Господи, как же все беспокоятся, чтобы имя их сохранилось в истории! Да просто жизнь и любовь — что может быть выше? Что за извращение этого высочайшего и подлинно чистого смысла бытия?

Эмиль Людвиг продолжает:

«Ночью четыре депутата рейхстага по телеграфу сообщили военному командованию о положении в столице: «Если известие о состоявшемся отречении не будет опубликовано в Берлине не позже утра, рабочие вожди не смогут удержать рабочих от выхода на улицы». Но в Спа (ставке кайзера и Верховного главнокомандования. — Ю. В.) этим сообщениям отчасти просто не поверили…»
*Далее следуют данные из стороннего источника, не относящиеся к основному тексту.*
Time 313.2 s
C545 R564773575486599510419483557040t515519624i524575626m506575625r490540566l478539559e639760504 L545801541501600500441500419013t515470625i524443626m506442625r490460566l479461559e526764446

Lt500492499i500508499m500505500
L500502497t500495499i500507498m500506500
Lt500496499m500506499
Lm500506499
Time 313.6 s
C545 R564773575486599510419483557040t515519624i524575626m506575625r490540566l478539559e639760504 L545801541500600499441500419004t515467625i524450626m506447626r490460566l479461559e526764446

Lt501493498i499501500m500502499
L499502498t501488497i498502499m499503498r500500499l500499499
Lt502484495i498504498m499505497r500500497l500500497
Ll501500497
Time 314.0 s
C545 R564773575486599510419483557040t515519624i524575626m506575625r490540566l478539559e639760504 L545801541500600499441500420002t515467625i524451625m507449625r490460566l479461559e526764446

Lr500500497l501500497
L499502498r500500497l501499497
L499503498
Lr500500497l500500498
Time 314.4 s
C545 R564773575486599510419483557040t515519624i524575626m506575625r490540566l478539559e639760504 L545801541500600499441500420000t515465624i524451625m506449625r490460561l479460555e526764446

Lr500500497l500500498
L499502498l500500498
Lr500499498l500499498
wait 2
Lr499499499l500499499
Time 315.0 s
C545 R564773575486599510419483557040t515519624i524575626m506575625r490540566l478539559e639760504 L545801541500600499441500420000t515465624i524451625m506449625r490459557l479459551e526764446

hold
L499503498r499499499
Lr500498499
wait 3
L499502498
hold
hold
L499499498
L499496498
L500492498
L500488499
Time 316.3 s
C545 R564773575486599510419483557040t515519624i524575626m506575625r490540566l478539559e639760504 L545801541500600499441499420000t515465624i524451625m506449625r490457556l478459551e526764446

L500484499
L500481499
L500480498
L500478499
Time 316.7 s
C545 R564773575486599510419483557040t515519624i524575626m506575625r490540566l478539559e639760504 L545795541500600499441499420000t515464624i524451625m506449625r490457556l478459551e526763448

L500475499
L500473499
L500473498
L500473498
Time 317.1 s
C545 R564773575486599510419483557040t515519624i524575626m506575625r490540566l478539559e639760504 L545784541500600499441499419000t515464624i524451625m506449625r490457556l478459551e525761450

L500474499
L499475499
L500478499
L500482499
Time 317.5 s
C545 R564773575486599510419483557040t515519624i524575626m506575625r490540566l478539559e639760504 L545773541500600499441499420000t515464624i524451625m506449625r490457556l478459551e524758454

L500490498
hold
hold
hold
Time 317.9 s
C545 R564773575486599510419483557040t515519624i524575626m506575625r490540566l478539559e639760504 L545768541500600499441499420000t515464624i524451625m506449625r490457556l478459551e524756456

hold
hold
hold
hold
И вот совещание в ставке. Кайзер пригласил Гинденбурга, Гренера (в октябре сменил Людендорфа на посту генерал-квартирмейстера Верховного главнокомандования), Плессена, графа Шуленбурга и еще двоих офицеров.

«…Теперь наконец он (Гренер. — Ю. В.) говорит правду, — пишет Эмиль Людвиг. — Армия вернется на родину (с оккупированных земель Европы. — Ю. В.) в полном порядке под командой своих генералов и командиров, но не под командой Вашего величества. Она больше вам не подчиняется.

…Кайзер сделал несколько шагов по направлению к Гренеру: «Ваше превосходительство, я требую, чтобы вы повторили ваше заявление в письменной форме. Пусть черным по белому все командующие подтвердят мне, что армия уже не на моей стороне. Разве она не присягала?»

Гренер: «При настоящем положении вещей присяга — пустой звук».

…Снова телефонировал из Берлина канцлер. Он предупреждал, что монархию нельзя будет спасти, если известие об отречении не будет получено немедленно.

…Между тем в Берлине все шире развивалось народное волнение, и на Вильгельмштрассе опасались, что через десять минут подойдет вооруженная пулеметами толпа (Россия кое-чему научила Германию, во всяком случае, как сбивать короны с монархов. — Ю. В.)…

В Спа фон Гинденбург внушает кайзеру: «Армия не признает Его величества. Верных престолу войск больше нет. Видит Бог, я желал бы ошибаться».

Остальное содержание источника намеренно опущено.